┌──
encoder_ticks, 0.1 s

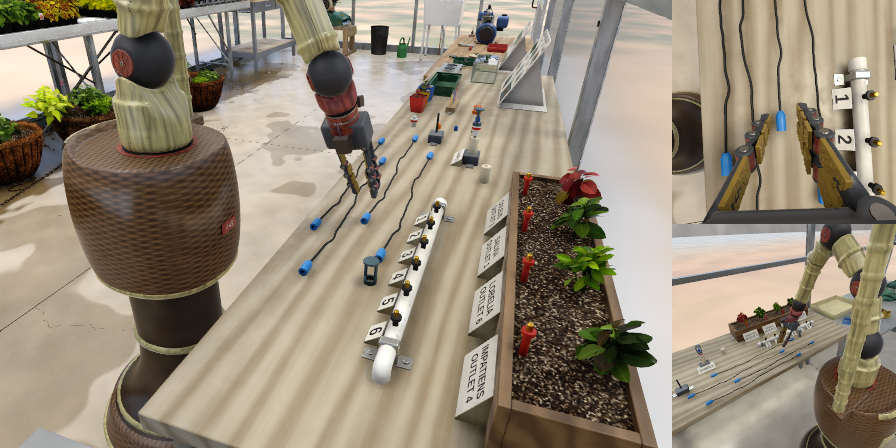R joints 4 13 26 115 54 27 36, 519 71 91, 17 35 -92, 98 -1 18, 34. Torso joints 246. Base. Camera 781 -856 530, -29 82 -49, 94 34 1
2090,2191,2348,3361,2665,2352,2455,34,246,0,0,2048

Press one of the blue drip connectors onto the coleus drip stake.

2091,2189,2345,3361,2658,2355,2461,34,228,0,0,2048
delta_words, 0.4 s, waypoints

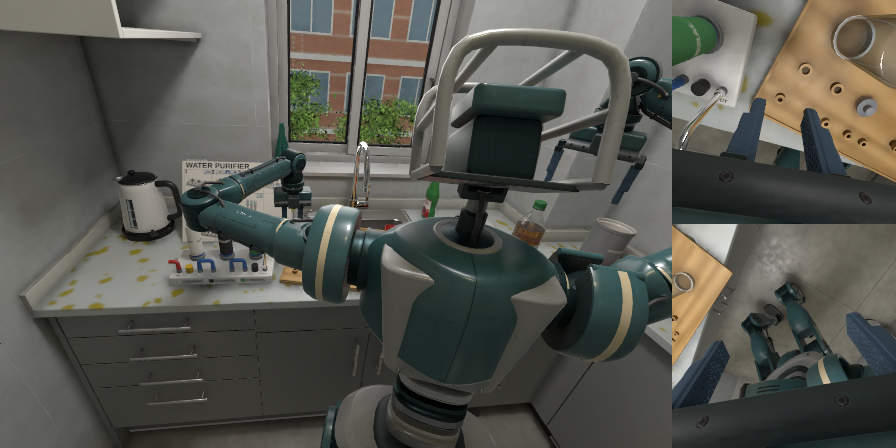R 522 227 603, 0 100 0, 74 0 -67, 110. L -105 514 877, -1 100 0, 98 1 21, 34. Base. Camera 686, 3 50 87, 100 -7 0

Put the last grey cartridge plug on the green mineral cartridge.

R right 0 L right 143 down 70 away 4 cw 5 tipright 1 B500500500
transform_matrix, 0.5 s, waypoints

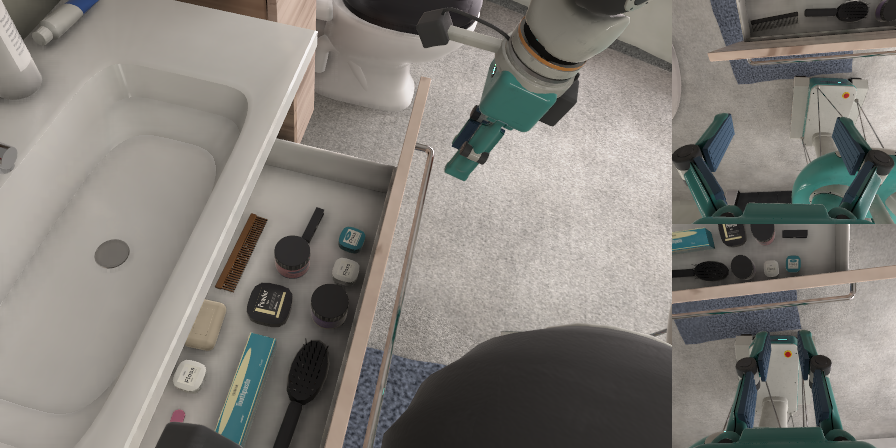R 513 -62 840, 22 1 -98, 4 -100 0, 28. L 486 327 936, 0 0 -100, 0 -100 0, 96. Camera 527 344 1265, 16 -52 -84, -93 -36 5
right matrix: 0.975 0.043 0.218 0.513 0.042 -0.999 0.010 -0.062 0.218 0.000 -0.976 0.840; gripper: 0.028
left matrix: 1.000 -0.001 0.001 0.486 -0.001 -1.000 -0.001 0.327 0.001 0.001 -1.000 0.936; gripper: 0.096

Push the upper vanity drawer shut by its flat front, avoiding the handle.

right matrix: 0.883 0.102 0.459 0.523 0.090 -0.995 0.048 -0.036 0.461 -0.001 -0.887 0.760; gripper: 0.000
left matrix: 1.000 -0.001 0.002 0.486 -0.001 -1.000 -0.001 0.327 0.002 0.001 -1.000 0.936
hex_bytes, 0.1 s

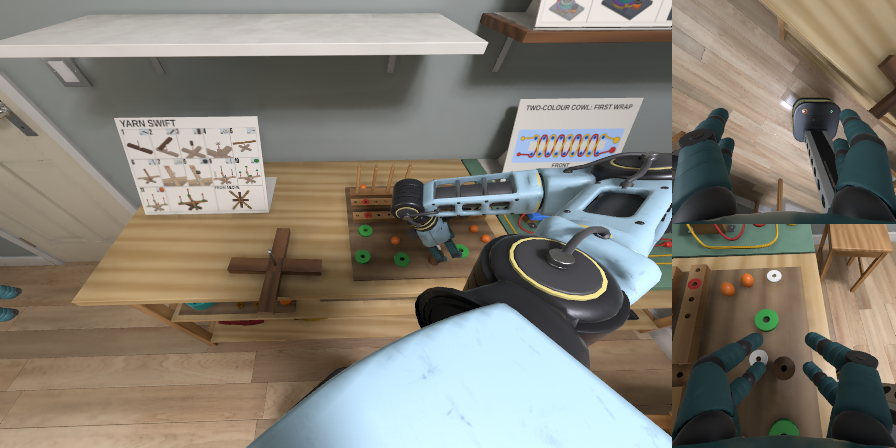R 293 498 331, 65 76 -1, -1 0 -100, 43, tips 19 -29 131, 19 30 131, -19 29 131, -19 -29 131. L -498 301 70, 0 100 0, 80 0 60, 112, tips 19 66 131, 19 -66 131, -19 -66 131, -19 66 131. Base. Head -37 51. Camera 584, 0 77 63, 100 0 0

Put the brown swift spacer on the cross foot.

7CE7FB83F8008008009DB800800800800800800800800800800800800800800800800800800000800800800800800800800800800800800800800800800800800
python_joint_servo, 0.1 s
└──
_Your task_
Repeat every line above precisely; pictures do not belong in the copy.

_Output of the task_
encoder_ticks, 0.1 s

R joints 4 13 26 115 54 27 36, 519 71 91, 17 35 -92, 98 -1 18, 34. Torso joints 246. Base. Camera 781 -856 530, -29 82 -49, 94 34 1
2090,2191,2348,3361,2665,2352,2455,34,246,0,0,2048

Press one of the blue drip connectors onto the coleus drip stake.

2091,2189,2345,3361,2658,2355,2461,34,228,0,0,2048
delta_words, 0.4 s, waypoints

R 522 227 603, 0 100 0, 74 0 -67, 110. L -105 514 877, -1 100 0, 98 1 21, 34. Base. Camera 686, 3 50 87, 100 -7 0

Put the last grey cartridge plug on the green mineral cartridge.

R right 0 L right 143 down 70 away 4 cw 5 tipright 1 B500500500
transform_matrix, 0.5 s, waypoints

R 513 -62 840, 22 1 -98, 4 -100 0, 28. L 486 327 936, 0 0 -100, 0 -100 0, 96. Camera 527 344 1265, 16 -52 -84, -93 -36 5
right matrix: 0.975 0.043 0.218 0.513 0.042 -0.999 0.010 -0.062 0.218 0.000 -0.976 0.840; gripper: 0.028
left matrix: 1.000 -0.001 0.001 0.486 -0.001 -1.000 -0.001 0.327 0.001 0.001 -1.000 0.936; gripper: 0.096

Push the upper vanity drawer shut by its flat front, avoiding the handle.

right matrix: 0.883 0.102 0.459 0.523 0.090 -0.995 0.048 -0.036 0.461 -0.001 -0.887 0.760; gripper: 0.000
left matrix: 1.000 -0.001 0.002 0.486 -0.001 -1.000 -0.001 0.327 0.002 0.001 -1.000 0.936
hex_bytes, 0.1 s

R 293 498 331, 65 76 -1, -1 0 -100, 43, tips 19 -29 131, 19 30 131, -19 29 131, -19 -29 131. L -498 301 70, 0 100 0, 80 0 60, 112, tips 19 66 131, 19 -66 131, -19 -66 131, -19 66 131. Base. Head -37 51. Camera 584, 0 77 63, 100 0 0

Put the brown swift spacer on the cross foot.

7CE7FB83F8008008009DB800800800800800800800800800800800800800800800800800800000800800800800800800800800800800800800800800800800800
python_joint_servo, 0.1 s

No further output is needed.